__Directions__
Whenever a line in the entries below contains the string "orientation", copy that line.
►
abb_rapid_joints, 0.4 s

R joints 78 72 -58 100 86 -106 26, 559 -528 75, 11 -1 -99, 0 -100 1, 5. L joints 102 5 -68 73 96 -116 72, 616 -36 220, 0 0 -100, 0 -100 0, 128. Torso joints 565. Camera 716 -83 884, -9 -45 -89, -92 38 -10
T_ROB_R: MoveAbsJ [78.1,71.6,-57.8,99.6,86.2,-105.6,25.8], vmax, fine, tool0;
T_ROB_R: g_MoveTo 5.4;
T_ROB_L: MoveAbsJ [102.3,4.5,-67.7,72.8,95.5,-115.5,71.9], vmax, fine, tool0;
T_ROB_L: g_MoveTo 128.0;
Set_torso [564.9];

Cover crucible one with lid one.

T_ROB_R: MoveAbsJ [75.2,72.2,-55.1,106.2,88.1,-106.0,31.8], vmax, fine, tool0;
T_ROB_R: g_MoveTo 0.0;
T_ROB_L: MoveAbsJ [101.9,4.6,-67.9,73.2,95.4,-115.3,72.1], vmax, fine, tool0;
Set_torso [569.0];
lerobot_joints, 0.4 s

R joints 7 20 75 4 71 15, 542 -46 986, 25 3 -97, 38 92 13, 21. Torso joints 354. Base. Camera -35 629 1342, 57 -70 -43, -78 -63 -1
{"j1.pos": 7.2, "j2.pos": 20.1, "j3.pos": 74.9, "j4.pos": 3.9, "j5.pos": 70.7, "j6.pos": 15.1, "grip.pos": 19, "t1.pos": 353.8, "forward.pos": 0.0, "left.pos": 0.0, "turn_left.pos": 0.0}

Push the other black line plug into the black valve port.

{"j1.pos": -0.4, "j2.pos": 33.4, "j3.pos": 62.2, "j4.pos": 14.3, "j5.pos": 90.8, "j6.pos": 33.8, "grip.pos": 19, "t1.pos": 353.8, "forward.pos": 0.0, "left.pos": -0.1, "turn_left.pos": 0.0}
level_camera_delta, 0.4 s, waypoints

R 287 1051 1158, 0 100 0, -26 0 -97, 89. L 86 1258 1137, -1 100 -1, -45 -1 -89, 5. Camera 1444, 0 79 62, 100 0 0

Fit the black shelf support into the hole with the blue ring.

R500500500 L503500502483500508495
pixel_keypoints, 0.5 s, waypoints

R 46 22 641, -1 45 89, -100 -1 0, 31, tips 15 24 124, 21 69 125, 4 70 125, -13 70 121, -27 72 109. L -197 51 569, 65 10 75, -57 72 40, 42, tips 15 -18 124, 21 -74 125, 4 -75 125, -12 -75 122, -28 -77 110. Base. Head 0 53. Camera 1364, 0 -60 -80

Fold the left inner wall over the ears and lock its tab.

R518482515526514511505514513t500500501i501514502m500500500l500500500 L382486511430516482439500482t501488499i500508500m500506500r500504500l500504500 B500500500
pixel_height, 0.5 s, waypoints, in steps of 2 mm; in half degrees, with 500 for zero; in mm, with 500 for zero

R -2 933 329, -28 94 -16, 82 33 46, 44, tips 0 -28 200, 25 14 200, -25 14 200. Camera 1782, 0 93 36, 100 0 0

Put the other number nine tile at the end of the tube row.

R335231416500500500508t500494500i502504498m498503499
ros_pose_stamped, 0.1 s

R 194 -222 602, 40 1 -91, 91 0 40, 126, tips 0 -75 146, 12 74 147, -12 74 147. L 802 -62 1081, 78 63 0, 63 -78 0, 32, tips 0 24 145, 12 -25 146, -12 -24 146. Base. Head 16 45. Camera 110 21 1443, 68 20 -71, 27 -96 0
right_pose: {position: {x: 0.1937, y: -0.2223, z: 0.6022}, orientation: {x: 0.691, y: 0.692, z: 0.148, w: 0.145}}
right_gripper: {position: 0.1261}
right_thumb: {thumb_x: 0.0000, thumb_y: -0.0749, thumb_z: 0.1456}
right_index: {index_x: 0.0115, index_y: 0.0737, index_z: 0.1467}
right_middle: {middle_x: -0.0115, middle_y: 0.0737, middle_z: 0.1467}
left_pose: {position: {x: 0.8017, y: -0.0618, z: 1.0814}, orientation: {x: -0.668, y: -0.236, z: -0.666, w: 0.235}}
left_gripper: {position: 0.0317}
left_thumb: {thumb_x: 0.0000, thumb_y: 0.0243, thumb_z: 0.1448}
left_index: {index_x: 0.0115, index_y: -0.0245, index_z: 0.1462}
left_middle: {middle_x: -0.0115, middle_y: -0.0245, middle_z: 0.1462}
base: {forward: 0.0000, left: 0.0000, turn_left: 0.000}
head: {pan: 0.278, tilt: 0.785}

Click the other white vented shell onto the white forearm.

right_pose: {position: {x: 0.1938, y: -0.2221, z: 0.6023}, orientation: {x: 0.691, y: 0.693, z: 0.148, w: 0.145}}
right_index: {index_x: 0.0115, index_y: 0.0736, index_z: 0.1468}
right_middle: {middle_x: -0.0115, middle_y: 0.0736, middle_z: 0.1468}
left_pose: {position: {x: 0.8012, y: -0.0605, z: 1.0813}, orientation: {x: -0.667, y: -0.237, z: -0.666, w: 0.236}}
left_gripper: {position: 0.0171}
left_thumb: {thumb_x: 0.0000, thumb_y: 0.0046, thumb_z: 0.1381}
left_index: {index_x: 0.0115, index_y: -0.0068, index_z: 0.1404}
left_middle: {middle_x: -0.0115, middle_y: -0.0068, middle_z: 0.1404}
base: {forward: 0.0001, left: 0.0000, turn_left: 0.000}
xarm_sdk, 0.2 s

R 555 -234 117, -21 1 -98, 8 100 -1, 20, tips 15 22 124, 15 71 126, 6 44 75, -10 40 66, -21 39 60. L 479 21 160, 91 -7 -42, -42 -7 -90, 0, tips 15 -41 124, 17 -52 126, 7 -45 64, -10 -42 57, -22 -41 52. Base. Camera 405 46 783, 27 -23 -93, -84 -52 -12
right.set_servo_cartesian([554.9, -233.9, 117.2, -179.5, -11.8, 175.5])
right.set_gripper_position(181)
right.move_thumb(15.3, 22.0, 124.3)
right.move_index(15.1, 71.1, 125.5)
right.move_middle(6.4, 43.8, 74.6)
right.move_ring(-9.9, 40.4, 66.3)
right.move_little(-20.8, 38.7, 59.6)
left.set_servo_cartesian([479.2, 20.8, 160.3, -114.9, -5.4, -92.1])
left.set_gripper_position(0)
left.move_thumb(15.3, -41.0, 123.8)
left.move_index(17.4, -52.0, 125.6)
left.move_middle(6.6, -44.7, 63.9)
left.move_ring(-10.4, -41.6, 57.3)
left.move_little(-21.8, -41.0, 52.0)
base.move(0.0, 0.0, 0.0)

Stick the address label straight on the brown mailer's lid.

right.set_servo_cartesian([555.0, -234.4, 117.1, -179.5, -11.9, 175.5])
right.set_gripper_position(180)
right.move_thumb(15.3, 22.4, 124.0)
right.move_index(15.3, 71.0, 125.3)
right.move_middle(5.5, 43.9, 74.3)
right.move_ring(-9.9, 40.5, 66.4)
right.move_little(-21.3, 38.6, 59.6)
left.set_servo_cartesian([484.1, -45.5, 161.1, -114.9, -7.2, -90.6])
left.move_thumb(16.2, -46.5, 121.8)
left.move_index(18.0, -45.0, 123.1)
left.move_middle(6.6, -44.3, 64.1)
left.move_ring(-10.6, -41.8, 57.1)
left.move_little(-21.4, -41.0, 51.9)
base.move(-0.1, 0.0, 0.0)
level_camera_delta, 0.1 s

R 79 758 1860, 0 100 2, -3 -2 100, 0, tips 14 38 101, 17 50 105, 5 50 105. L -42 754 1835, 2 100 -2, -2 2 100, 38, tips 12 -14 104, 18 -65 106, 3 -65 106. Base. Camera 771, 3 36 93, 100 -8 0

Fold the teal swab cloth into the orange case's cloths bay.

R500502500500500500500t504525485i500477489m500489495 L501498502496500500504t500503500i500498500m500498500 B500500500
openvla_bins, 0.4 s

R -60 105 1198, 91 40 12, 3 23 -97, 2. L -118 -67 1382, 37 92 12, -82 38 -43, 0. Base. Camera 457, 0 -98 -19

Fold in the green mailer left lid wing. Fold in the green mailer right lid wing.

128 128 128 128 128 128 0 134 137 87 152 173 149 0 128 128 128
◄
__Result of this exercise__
right_pose: {position: {x: 0.1937, y: -0.2223, z: 0.6022}, orientation: {x: 0.691, y: 0.692, z: 0.148, w: 0.145}}
left_pose: {position: {x: 0.8017, y: -0.0618, z: 1.0814}, orientation: {x: -0.668, y: -0.236, z: -0.666, w: 0.235}}
right_pose: {position: {x: 0.1938, y: -0.2221, z: 0.6023}, orientation: {x: 0.691, y: 0.693, z: 0.148, w: 0.145}}
left_pose: {position: {x: 0.8012, y: -0.0605, z: 1.0813}, orientation: {x: -0.667, y: -0.237, z: -0.666, w: 0.236}}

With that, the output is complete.